Mme B… a été engagée, à compter du 24 août 1995, par la chambre de commerce et d’industrie territoriale (CCIT) de … pour exercer des fonctions de professeur de … au sein de l’institut consulaire d’enseignement professionnel-centre de formation des apprentis (…), dont la CCI détenait les actifs. L’intéressée, qui relevait du statut des personnels administratifs des CCI, a été titularisée dans ses fonctions au 1er septembre 1999. A compter du 1er janvier 2013, en application des dispositions de l’article 40 de la loi du 23 juillet 2010 relative aux réseaux consulaires, au commerce, à l’artisanat et aux services, son contrat de travail a été transféré à la CCI régionale (CCIR) de Basse Normandie, laquelle est devenue au 1er janvier 2016, la CCIR de Normandie. Par une délibération du 17 avril 2020, l’assemblée générale de la CCIT de …, sur avis conforme de la CCIR de Normandie, employeur de Mme B…, a décidé du transfert de l’activité et des personnels de … vers une société par actions simplifiée unipersonnelle (SASU), dont elle est l’unique associée.

Or, Mme B… ayant refusé de signé le contrat de travail proposé par cette société privé, a été convoquée à un entretien préalable à son licenciement. Puis, par une du 25 août 2020, le président de la CCIR de Normandie a prononcé son licenciement pour refus de transfert. Débouté en première instance, Mme B…  a interjeté appel. La cour administrative d’appel de Nantes lui a donné raison.

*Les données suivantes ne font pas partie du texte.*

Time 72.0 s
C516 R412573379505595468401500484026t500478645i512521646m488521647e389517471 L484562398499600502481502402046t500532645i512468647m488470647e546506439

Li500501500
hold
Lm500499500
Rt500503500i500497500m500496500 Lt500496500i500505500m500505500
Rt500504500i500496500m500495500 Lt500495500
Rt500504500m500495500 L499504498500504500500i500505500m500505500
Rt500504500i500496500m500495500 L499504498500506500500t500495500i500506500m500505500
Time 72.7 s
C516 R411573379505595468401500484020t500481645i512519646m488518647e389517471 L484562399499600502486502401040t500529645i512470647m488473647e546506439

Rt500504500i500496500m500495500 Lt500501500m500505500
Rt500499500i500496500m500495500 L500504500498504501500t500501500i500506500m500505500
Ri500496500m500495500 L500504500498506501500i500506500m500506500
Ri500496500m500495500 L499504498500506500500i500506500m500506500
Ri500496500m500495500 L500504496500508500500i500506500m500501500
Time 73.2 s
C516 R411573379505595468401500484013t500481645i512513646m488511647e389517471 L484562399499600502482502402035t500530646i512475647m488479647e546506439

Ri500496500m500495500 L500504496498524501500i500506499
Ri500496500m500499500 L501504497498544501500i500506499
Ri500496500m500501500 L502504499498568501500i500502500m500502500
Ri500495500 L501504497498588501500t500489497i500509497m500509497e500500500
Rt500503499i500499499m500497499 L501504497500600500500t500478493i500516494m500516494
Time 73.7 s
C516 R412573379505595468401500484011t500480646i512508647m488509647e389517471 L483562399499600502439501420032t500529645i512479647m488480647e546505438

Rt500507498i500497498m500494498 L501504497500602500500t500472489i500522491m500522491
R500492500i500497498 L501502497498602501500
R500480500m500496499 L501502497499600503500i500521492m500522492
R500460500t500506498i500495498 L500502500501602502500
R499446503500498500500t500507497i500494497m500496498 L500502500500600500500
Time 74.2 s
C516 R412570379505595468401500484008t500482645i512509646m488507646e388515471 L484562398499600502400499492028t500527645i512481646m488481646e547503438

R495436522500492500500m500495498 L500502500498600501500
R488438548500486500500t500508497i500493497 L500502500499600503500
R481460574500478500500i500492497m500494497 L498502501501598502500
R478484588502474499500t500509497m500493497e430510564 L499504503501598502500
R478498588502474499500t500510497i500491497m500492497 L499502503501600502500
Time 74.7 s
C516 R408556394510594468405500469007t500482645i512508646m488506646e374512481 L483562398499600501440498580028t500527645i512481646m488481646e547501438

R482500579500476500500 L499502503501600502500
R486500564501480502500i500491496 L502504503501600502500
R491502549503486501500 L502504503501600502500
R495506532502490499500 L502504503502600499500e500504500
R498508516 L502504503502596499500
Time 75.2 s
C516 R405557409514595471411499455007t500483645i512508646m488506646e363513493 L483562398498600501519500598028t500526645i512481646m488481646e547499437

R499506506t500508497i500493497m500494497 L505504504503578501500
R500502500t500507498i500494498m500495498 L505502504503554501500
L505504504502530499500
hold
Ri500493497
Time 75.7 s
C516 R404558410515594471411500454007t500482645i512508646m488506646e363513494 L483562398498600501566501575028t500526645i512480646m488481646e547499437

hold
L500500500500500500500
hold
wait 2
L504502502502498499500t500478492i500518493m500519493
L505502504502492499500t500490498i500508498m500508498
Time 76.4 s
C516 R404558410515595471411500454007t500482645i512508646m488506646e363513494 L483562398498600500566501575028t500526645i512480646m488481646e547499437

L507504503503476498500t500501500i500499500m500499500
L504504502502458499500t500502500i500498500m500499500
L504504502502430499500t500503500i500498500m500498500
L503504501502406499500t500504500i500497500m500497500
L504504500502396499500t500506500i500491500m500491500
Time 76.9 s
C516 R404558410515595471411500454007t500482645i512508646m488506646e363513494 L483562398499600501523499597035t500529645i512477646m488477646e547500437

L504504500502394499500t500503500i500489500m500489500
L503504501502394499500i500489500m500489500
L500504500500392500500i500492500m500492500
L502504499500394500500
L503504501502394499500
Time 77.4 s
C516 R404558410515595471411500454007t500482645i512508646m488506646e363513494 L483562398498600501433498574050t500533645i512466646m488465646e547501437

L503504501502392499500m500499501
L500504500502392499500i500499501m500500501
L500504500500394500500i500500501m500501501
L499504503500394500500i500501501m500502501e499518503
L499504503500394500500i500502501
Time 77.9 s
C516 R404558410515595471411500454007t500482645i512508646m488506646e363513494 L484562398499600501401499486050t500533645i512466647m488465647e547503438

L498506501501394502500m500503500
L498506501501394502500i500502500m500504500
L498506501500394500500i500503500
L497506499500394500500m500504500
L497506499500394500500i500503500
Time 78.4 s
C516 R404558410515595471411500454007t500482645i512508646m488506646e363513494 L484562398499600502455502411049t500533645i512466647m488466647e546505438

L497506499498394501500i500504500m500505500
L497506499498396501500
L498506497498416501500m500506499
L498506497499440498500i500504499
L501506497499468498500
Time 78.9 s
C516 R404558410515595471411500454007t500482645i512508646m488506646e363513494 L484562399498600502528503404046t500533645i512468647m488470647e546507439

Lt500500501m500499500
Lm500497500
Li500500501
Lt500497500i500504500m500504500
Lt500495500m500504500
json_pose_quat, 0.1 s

Le litige portait ainsi sur l’application des dispositions de l’article L. 712-11-1 du code de commerce qui prévoit que « lorsqu’une personne de droit privé ou de droit public reprend tout ou partie de l’activité d’une chambre de commerce et d’industrie, quelle que soit la qualification juridique de la transformation de ladite activité, elle propose aux agents de droit public employés par cette chambre pour l’exercice de cette activité un contrat de droit privé ou un engagement de droit public. / Le contrat de travail ou l’engagement proposé reprend les éléments essentiels du contrat ou de l’engagement dont l’agent de droit public est titulaire, en particulier ceux qui concernent la rémunération. Les services accomplis au sein de la chambre de commerce et d’industrie sont assimilés à des services accomplis au sein de la personne privée ou publique d’accueil. / En cas de refus de l’agent public d’accepter le contrat ou l’engagement, la chambre de commerce et d’industrie employeur applique, selon des modalités prévues par décret, les dispositions relatives à la rupture de la relation de travail prévues par le statut du personnel administratif des chambres de commerce et d’industrie mentionné à l’article 1er de la loi n° 52-1311 du 10 décembre 1952 relative à l’établissement obligatoire d’un statut du personnel administratif des chambres d’agriculture, des chambres de commerce et des chambres de métiers. »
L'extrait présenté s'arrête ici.